Mobile Menü
Mobiles Menü
15.08.2020

Bei den Bürgerinnen und Bürgern in Hilberath und Todenfeld

Die benachbarten Rheinbacher Höhenorte Hilberath und Todenfeld hatten für mich eine große Bühne vorbereitet. Auf der Waldlichtung „Rond Heck“ hatten sich 65 Bürgerinnen und Bürger eingefunden, um mich als unabhängigen Kandidaten und meine politischen Ziele für Rheinbach kennenzulernen.

Ich behandelte ein weites Themenfeld von Umwelt- und Klimaschutz, über die Wohn- und Schulsituation, Sport und Kultur sowie Infrastruktur und Verkehr, ebenso wie Wirtschaft und Finanzen.  Ich machte anhand praktischer Beispiele klar, dass die Stadtverwaltung stets im Rahmen der gesetzlichen Vorgaben arbeitet, aber dabei als Dienstleister immer das Wohl der Stadt und der dort lebenden Menschen im Blick haben muss. Ich betonte dabei auch den hohen Wert des ehrenamtlichen Engagements der Bürgerinnen und Bürger, ohne dass eine Stadt nicht funktionieren kann.

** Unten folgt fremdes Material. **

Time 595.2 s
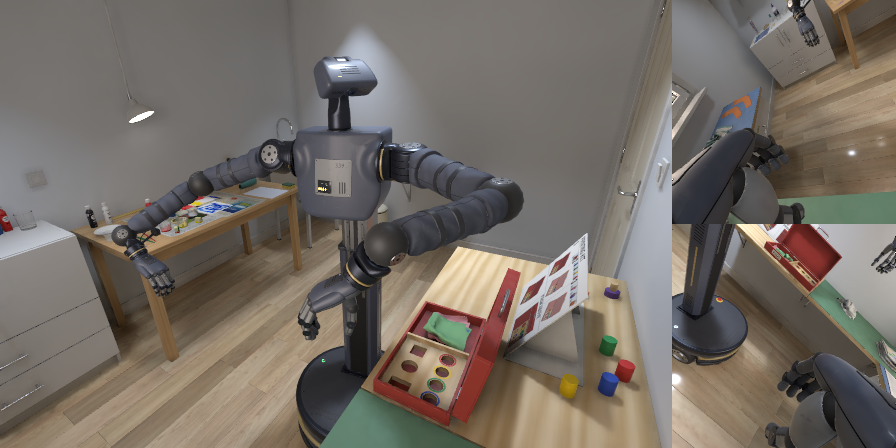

Allerdings sind nicht alle Ziele der Bürgerinnen und Bürger umsetzbar, weil vorhandene Strukturen und gesetzliche Vorgaben dies verhindern.  Aber es gibt sinnvolle Vorschläge aus der Bürgerschaft in denen der Kampf gegen diese Hindernisse Erfolg haben kann. Und dann, so fügte ich hinzu „bin ich für diesen Kampf bereit.“

Zur Halbzeit des zweistündigen Treffens gab es zur Stärkung und Erfrischung: Kühle Getränke und Currywurst. Danach folgte eine sehr intensive Diskussion mit Fragen und Vorschlägen. Ich stellte mich jedem Thema mit menschlichem Verständnis, fundiertem Sachverstand und eigener umfangreichen Verwaltungserfahrung aus 30jähriger Berufstätigkeit in verschiedenen Städten und Wirtschaftsunternehmen. Dabei wurde deutlich, wie umfangreich und tiefgehend ich mich mit der Geschichte und der aktuellen Situation der Stadt befasst hatte. Ich umschrieb die Kassenlage der Stadt diplomatisch als „nicht ganz optimal“, wies aber auch daraufhin, dass Bund und Land immer wieder dazu neigen, den Kommunen Aufgaben zu übertragen, ohne die dazu notwendigen Finanzmittel zu gewähren. Es ist ein alter Konflikt, aber er muss gelöst werden, um den Kommunen ihre Gestaltungsfähigkeit zurück zu geben.

Hier liegt eine wichtige Aufgabe, die mich anspornt. Insgesamt betrachtet, sehe ich Rheinbach als liebenswerte und zukunftsfähige Stadt mit einem Kern, umgeben von einem Kranz unterschiedlicher Außenorte. Ein Bürgermeister muss diese Vielfalt achten und stärken.  Ich kenne viele ähnliche Situationen aus meiner früheren Position als Bürgermeister.

Die Besucher und Besucherinnen lernten mit mir einen humorvollen und zugewandten Menschen kennen, der mit seinen beiden Studienabschlüssen als Diplom-Verwaltungswirt und dem Kommunaldiplom der Verwaltungsakademie sowie seiner umfangreichen kommunalpolitischen Erfahrung überzeugen und punkten konnte.

Ich dankte für die offene Aufnahme und Aussprache in Hilberath und wurde zusammen mit meiner Frau mit kräftigem Applaus verabschiedet.